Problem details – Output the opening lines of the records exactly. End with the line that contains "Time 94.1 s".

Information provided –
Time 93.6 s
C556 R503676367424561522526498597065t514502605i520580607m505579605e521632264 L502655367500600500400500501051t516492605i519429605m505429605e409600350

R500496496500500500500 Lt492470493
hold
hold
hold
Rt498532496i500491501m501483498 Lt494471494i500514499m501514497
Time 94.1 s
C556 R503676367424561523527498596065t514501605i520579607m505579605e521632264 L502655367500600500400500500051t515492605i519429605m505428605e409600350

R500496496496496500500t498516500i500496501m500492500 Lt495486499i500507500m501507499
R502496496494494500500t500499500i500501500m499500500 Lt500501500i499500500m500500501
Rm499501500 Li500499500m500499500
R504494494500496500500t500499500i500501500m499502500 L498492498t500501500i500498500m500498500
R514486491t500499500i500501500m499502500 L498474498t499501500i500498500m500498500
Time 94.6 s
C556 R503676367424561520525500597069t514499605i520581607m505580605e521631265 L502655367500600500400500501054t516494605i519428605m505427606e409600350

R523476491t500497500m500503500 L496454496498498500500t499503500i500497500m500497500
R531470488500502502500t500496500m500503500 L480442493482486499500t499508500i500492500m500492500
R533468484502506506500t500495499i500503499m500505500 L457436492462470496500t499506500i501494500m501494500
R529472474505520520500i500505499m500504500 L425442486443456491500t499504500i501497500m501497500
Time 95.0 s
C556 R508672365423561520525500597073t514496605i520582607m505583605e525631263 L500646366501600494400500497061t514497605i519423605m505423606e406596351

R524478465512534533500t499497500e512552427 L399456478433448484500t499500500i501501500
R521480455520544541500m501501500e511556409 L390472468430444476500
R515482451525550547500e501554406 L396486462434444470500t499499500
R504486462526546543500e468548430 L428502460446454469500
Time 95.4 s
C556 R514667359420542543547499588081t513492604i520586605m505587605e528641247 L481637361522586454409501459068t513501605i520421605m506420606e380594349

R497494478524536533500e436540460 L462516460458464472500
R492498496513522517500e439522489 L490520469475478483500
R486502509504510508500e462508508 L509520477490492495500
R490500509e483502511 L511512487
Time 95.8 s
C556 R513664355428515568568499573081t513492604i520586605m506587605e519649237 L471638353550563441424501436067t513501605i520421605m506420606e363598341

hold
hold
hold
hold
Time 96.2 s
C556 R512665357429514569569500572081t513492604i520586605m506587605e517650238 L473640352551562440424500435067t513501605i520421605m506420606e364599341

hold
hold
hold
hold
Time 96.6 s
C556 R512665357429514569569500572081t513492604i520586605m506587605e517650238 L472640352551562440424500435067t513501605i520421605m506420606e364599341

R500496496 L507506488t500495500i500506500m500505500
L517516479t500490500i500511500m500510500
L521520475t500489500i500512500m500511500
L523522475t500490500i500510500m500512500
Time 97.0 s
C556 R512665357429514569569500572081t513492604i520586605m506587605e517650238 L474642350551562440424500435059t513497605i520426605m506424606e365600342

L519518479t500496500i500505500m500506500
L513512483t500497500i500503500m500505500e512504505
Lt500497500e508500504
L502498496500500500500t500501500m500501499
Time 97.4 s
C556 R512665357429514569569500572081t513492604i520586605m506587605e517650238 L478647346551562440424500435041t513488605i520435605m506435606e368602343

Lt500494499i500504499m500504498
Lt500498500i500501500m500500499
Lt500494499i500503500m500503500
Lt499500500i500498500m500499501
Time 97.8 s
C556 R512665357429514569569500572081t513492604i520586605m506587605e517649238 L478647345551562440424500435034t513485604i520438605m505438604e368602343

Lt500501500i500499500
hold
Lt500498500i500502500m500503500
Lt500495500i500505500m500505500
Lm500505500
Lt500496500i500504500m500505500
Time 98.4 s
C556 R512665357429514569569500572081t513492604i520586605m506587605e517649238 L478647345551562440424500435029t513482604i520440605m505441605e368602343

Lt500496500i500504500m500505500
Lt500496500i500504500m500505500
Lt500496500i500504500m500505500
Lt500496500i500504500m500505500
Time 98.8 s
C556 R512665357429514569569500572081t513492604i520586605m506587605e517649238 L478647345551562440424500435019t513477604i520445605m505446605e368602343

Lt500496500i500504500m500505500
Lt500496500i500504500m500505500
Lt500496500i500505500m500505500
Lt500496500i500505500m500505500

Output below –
Time 93.6 s
C556 R503676367424561522526498597065t514502605i520580607m505579605e521632264 L502655367500600500400500501051t516492605i519429605m505429605e409600350

R500496496500500500500 Lt492470493
hold
hold
hold
Rt498532496i500491501m501483498 Lt494471494i500514499m501514497
Time 94.1 s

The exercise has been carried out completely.